Nevertheless, it seems the war in Ukraine has virtually ended any skepticism about the importance of the South Caucasus for US interests. Indeed, the new geopolitical reality has pushed the Biden administration to greatly intensify diplomatic activity in the region and reconsider the “reset” policy. In light of the war, it appears that the drivers of US interests in the normalization of relations between Armenia and Azerbaijan might shift from centering on US domestic politics to strategic interests in Caspian Sea energy resources and the South Caucasus’ potential as a critical node for regional transit and telecommunications infrastructure. For the first time in the past decade, this new situation pushes the US to no longer silently accept Moscow’s monopoly in negotiating Armenian-Azerbaijani relations.
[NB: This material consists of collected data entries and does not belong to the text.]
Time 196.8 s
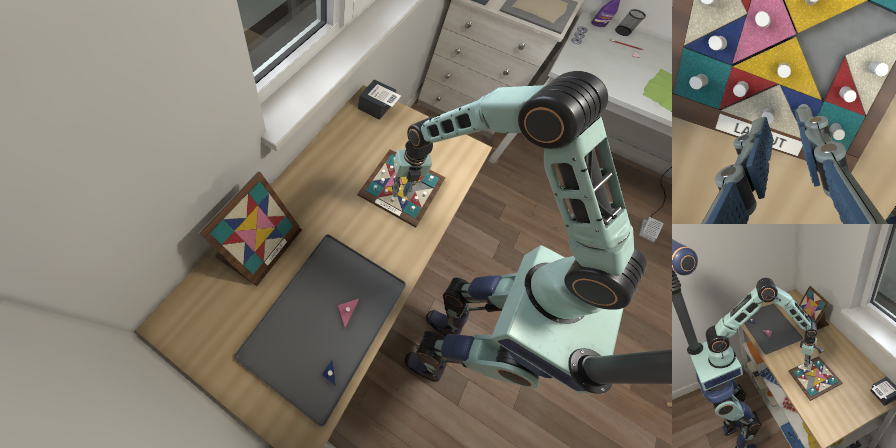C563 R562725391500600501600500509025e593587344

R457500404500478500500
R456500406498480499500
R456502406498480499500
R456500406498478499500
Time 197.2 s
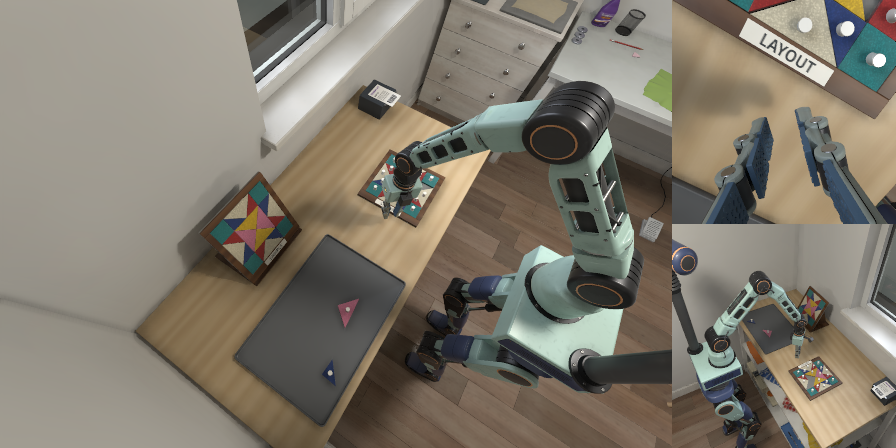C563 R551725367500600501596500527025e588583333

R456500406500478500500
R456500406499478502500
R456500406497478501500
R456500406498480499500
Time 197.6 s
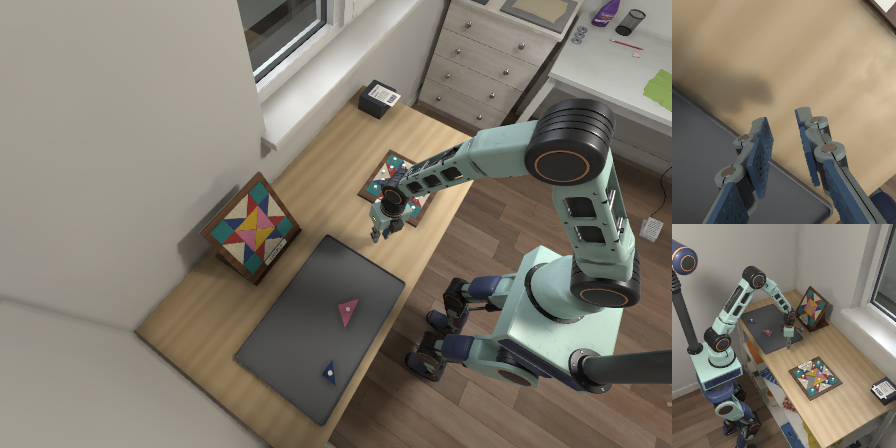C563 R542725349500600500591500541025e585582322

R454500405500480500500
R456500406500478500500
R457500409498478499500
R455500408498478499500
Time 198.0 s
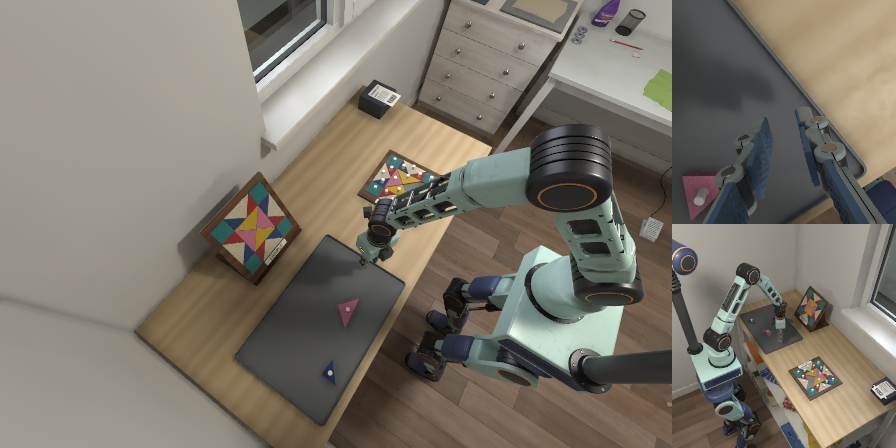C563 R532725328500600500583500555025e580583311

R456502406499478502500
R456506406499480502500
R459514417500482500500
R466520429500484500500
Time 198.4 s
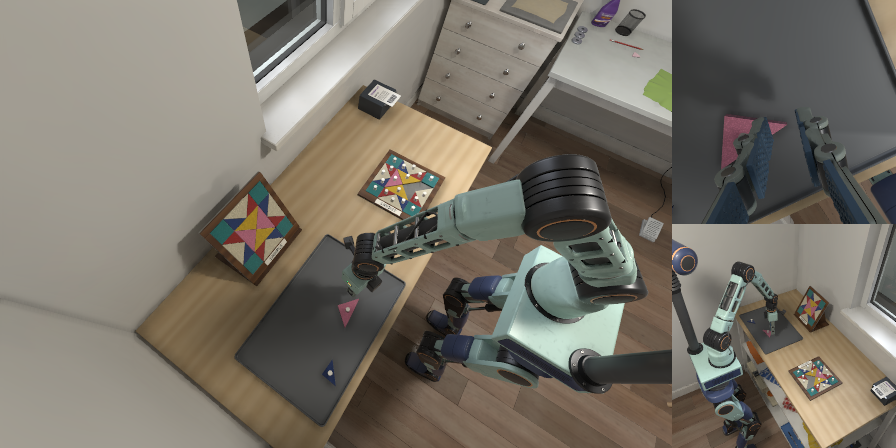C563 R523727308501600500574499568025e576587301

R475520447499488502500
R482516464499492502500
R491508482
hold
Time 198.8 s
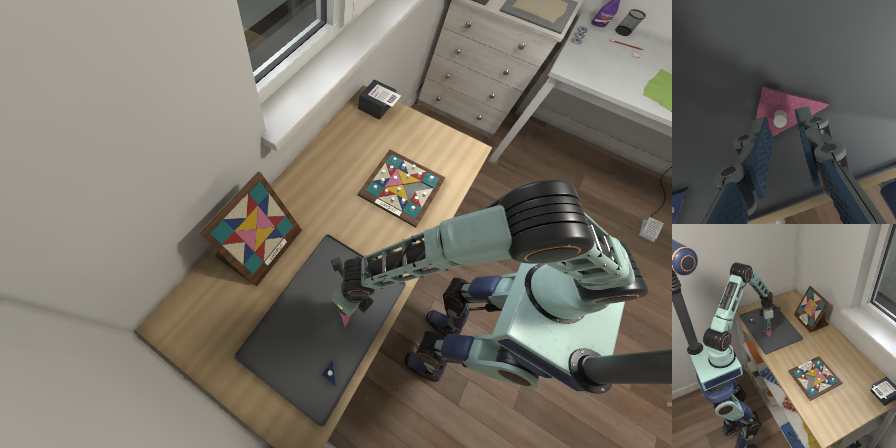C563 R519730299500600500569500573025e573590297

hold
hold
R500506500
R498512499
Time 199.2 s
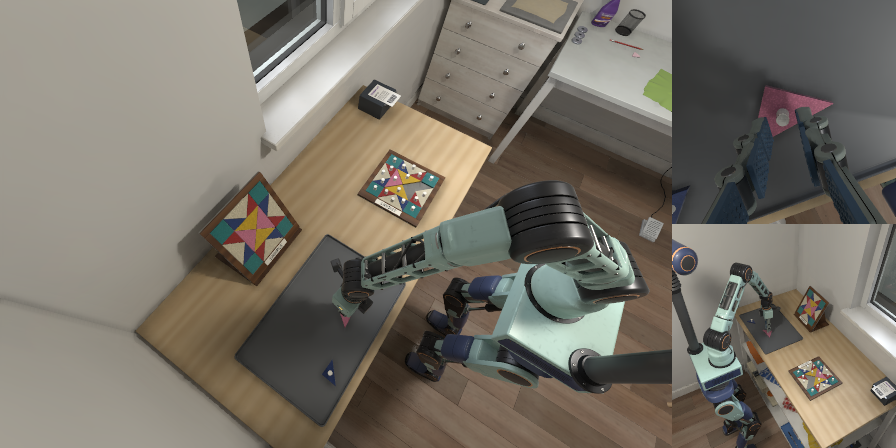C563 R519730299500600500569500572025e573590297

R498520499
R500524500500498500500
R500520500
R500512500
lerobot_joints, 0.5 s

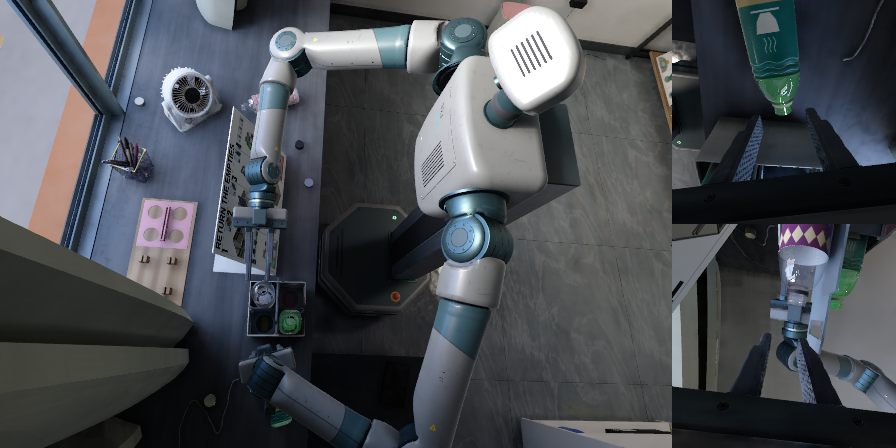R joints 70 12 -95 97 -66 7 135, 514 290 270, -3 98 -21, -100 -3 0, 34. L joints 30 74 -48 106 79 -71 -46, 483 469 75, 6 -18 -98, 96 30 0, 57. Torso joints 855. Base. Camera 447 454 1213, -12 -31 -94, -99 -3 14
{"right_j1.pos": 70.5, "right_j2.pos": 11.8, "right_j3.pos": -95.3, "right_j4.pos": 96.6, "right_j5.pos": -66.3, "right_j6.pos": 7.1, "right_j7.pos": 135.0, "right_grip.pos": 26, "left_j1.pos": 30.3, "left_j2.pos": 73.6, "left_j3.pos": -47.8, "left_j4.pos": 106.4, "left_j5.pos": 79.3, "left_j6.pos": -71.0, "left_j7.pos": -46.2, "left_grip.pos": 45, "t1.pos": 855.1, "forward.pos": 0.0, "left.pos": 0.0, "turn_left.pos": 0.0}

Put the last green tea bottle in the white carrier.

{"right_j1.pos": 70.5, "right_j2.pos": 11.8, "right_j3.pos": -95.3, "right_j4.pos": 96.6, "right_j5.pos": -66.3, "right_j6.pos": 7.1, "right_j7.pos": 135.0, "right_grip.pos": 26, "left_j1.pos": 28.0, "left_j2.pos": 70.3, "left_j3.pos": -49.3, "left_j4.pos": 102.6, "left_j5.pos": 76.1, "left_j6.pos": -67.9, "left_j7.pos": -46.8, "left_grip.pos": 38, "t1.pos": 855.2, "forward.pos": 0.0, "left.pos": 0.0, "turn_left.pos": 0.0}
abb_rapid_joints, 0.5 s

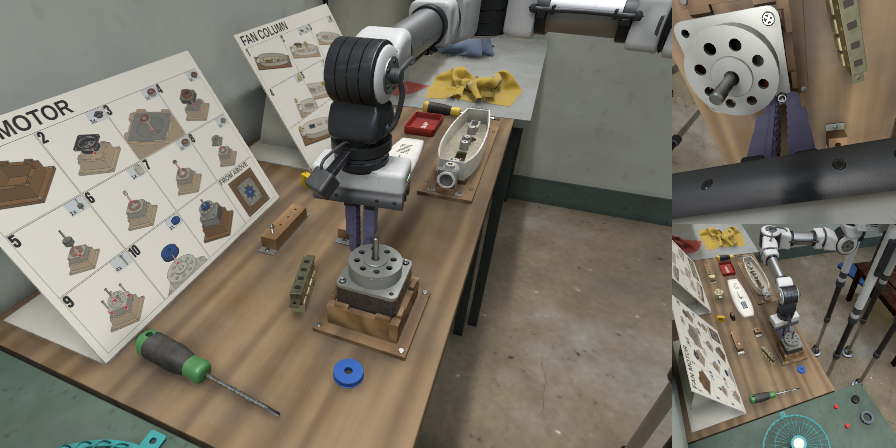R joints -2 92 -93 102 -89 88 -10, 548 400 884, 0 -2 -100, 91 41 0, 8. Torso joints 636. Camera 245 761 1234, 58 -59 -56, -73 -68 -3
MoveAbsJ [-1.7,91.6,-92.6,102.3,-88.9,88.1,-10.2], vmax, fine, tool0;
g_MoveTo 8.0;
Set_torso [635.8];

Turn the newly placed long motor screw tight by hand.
In 2022, President Biden addressed three letters to Azerbaijani President Ilham Aliyev, which was an unprecedented demonstration of interest for the current US administration (President.az, March 20May 20; Azernews.az, June 1). In the letter addressed to Baku Energy Week participants, Biden reemphasized Azerbaijan’s “critical role in helping stabilize European energy security.” Meanwhile, we are witnessing more frequent visits of US officials to the region, regular phone calls to keep apprised of Armenian-Azerbaijani relations and an increase in the release of official US statements regarding the region.

A fast resolution of Armenian-Azerbaijani disputes, along with a peace agreement, will diminish the potential threats to strategic oil and gas pipelines in the region, which, in some places, are only a few kilometers away from the trenches of both countries’ military units. Lasting peace between Armenia and Azerbaijan will also contribute to the security of the region’s vast energy and trade potential. Currently, access to Central Asian energy runs through Azerbaijan and Georgia. After the Armenian-Azerbaijani trilateral agreement in 2020, which was supposed to open the Zangezur Corridor and three decades of blockades, Armenia also presents the potential to provide a connecting link between Europe and Asia (Modern Diplomacy, March 7, 2021; Emerics.org, August 8).

The reactions from Yerevan and Baku to Washington’s mediation efforts have been quite welcoming. In a letter addressed to Biden, Aliyev noted that Azerbaijan believes the US can play a critical role in normalizing Armenian-Azerbaijani relations, opening communications, establishing people-to-people contacts and promoting sustainable peace and economic progress in the South Caucasus. (President.az, July 4). Yet, unlike Armenia, Baku does not want to see US mediation occur within the framework of the Minsk Group co-chairmanship, which includes Russia and France as well. Frequent hints in US statements about the Minsk Group irritates Azerbaijani officials and the expert community in Baku. They believe US intentions to come together with Russia in this arrangement are “unscrupulousness” in light of the war in Ukraine (Afn.az, June 26; Facebook/Farhad.Mammadov, July 27).

Azerbaijan’s position is that the Minsk Group is dead and not relevant in the region anymore. The US is strong enough to be the sole mediator, without consultations from Moscow, and attempts to revive the co-chairmanship originates from pressures of the Armenian lobby. Therefore, hardened Baku welcomes the renewed US initiatives while remaining cautious about Washington’s ability to balance lobbying interests, ideologies and strategic communications between Azerbaijan and Armenia.